Let's break down what these changes do:

  1. ApiGatewayAuthorizer: In this section, we define an authorizer for the Amazon API Gateway. An authorizer controls access to your API methods.

    • Type: It's set to COGNITO_USER_POOLS, indicating that it will use Amazon Cognito user pools for authorization.

    • Name: This is the name of the authorizer, created using the stack name suffixed with "-authorizer-backend-proxy".

    • IdentitySource: It defines where in the request the identity information is coming from, in this case, it looks for an "Authorization" header.

    • RestApiId: A reference to the Rest API associated with the authorizer.

    • ProviderARNs: An array containing the Amazon Resource Name (ARN) of the Cognito user pool. It references another resource, CognitoPoolArn, which should be defined elsewhere in the CloudFormation template.

  2. ApiGatewayMethod: Here, we define a method for the API Gateway.

    • AuthorizationType: It's set to COGNITO_USER_POOLS, indicating that the method will use Cognito user pools for authorization. It corresponds to the authorization type defined in the authorizer.

    • AuthorizerId: The ID of the authorizer used to authorize requests to this method. This value is retrieved from the ApiGatewayAuthorizer resource defined earlier.

In summary, this CloudFormation script defines an API Gateway method that uses a Cognito user pool for authorization.

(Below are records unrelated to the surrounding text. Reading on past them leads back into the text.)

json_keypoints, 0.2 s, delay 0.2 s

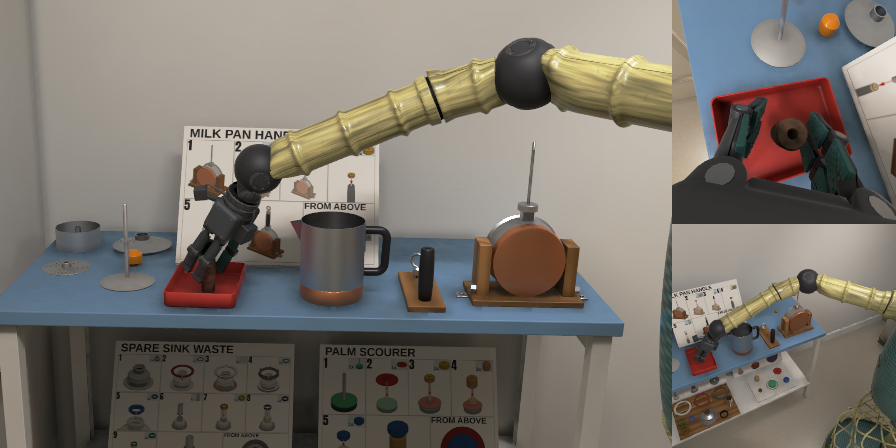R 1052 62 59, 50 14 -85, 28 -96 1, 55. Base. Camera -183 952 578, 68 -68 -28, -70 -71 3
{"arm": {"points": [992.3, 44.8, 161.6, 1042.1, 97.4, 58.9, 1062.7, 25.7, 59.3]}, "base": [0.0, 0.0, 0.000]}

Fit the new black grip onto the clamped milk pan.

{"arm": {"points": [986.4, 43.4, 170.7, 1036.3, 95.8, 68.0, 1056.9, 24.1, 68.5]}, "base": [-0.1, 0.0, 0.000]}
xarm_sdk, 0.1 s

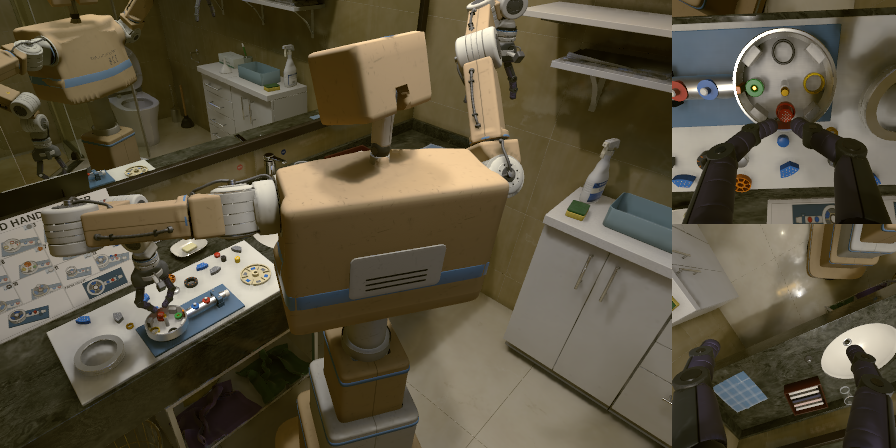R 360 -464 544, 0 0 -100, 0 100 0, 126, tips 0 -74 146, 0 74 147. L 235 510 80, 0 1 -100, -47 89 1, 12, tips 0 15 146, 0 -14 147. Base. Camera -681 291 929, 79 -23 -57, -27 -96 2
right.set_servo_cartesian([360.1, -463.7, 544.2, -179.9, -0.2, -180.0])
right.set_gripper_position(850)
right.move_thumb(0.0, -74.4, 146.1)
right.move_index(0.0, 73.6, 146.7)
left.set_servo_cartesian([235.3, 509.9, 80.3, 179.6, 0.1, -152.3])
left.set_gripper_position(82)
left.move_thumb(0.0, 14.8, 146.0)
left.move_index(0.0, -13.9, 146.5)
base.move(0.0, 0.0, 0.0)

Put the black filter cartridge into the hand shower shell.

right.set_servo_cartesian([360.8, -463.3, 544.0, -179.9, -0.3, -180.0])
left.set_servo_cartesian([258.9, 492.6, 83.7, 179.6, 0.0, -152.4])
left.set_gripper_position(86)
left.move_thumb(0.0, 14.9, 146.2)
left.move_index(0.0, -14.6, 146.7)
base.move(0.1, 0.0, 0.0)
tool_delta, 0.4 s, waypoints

Users attempting to call this API method must present a valid token from the corresponding Cognito user pool in the Authorization header of their request.

To deploy these updates, run the following command:

aws cloudformation deploy \
    --stack-name one-click-backend \
    --template-file backend.yaml \
    --parameter-overrides CognitoPoolArn=$cognitoPoolArn ContainerURI=$containerUrl \
    --capabilities CAPABILITY_IAM

Testing the Final Product

Use your CloudFront URL to access the website part of your application. You should see "Login" and "Fetch Data" buttons.

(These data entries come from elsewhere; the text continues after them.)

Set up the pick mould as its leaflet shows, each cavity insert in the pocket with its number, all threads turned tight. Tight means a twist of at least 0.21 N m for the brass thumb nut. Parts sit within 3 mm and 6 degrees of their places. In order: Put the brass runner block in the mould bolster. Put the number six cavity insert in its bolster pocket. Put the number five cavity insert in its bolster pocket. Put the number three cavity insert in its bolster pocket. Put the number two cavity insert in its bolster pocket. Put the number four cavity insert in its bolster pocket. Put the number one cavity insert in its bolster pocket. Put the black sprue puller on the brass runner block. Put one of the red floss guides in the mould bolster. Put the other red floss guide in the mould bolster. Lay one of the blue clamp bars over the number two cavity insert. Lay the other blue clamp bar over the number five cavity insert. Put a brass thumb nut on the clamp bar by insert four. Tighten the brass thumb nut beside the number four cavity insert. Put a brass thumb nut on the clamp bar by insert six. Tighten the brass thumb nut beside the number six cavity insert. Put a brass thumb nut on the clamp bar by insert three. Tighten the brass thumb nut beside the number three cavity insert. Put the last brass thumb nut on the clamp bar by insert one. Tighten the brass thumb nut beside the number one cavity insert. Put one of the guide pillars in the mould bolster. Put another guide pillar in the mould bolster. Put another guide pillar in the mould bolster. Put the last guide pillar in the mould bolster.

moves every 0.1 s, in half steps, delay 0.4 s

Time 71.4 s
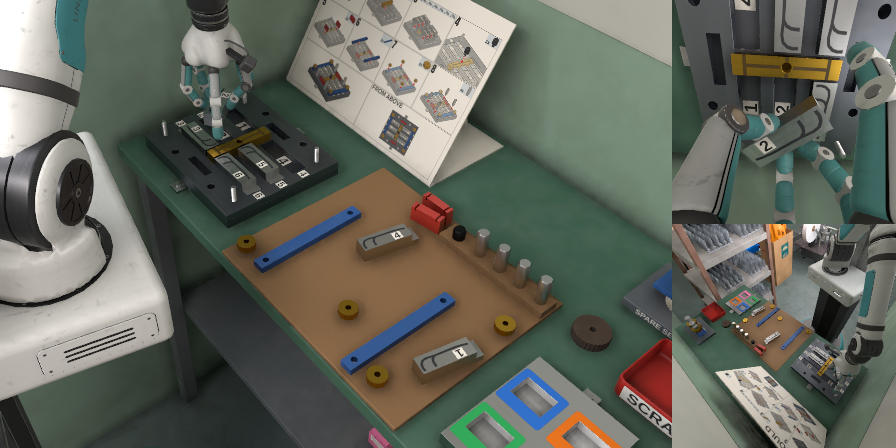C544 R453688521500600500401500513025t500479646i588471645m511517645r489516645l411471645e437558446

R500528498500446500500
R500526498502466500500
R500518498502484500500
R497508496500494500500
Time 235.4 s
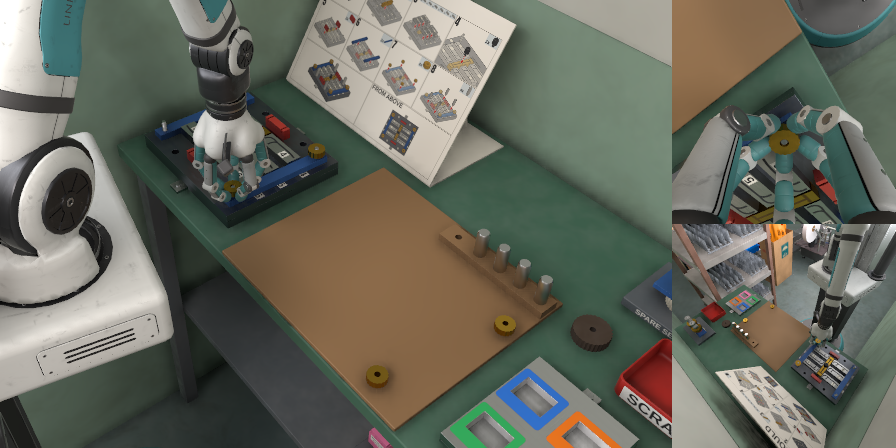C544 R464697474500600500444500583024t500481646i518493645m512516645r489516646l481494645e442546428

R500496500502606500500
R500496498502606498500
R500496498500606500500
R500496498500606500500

Open the developer console and click "Fetch data." You should receive an error, because JWT is not found.

Now, click "login" and go through the login process. A successful login should result in a lot of data being printed to your console, it's your JWT.

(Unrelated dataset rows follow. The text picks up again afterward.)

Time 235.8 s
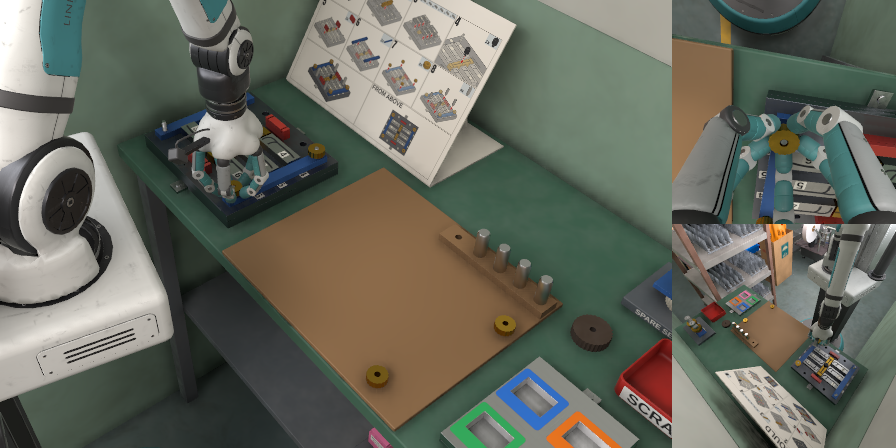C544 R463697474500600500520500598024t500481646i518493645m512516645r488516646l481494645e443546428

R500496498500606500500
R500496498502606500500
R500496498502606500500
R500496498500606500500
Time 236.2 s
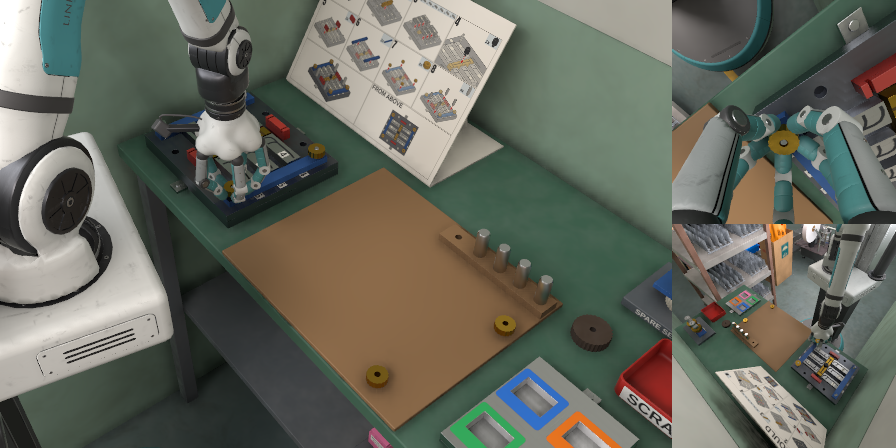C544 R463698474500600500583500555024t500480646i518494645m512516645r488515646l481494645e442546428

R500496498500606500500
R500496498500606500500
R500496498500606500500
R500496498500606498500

The id_token is the value that will be used to query our protected backend.

Click "Fetch data" one more time, and you should receive data from your backend on your HTML page: {"id":9,"content":"Hello, World!"}

Well done! We're almost ready with all the components for a production-ready CFN template.

Summary

In this article, we demonstrated how to securely connect authentication, backend, and frontend components using a CloudFormation template for a Single Page Application (SPA). We covered updates to the Frontend and Backend templates, the integration of AWS Cognito with API Gateway for authorization, and testing the final product. By the end of this tutorial, you should have a secure and nearly production-ready SPA setup.

In the next part, we'll present your final script that can perform a "one-click" deployment of our application.